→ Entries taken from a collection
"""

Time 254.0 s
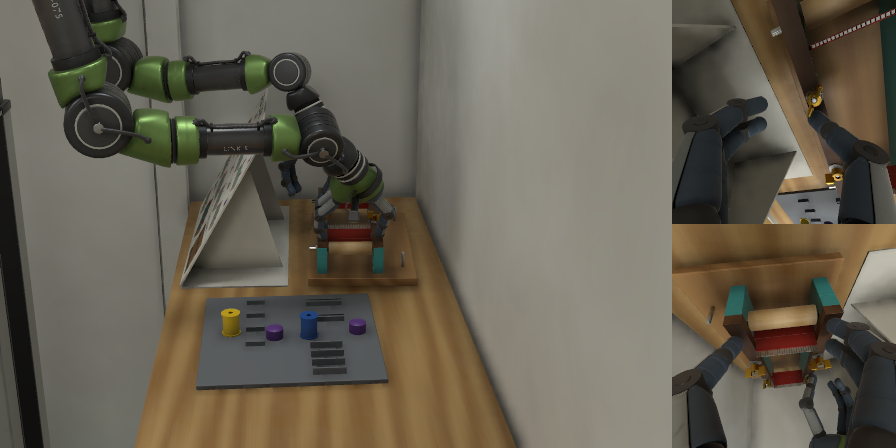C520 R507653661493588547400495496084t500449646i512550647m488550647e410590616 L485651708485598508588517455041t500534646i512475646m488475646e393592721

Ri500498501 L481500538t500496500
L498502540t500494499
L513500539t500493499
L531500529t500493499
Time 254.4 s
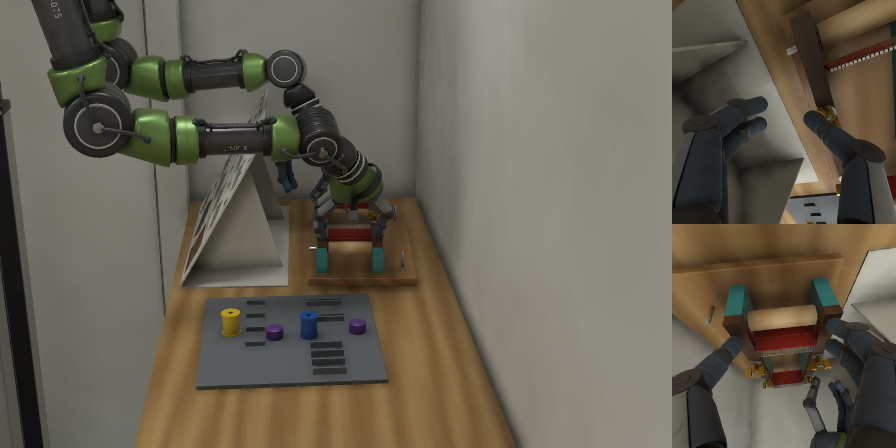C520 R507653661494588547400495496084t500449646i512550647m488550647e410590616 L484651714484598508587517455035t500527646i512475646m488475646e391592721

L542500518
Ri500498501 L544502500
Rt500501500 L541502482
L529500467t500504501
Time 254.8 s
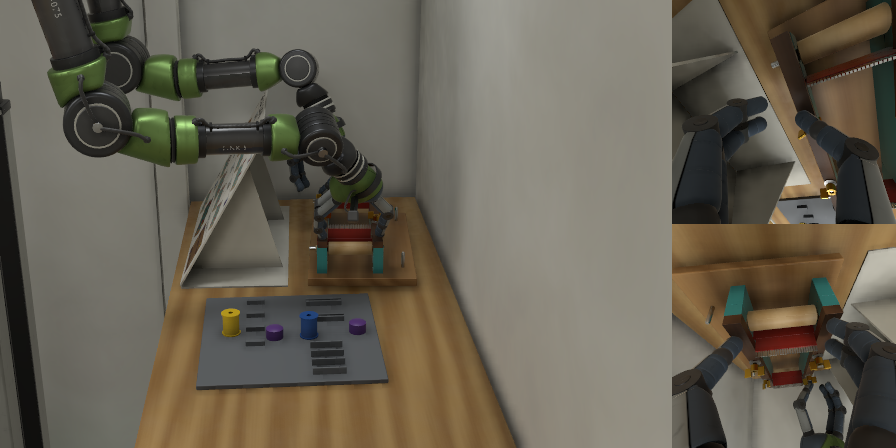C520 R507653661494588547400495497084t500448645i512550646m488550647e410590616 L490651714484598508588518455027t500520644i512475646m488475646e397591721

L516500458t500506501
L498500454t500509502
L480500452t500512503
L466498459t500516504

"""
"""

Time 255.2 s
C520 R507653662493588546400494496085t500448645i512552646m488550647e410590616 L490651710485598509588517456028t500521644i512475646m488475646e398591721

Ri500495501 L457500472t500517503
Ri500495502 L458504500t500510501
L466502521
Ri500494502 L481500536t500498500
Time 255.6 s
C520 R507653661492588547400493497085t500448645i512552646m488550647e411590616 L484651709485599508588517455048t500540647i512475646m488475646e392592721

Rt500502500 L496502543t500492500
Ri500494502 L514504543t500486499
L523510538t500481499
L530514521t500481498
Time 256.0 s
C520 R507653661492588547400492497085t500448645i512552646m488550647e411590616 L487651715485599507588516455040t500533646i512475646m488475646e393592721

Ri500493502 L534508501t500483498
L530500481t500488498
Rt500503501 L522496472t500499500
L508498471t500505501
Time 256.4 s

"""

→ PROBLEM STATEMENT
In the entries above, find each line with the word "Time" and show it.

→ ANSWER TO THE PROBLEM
Time 254.0 s
Time 254.4 s
Time 254.8 s
Time 255.2 s
Time 255.6 s
Time 256.0 s
Time 256.4 s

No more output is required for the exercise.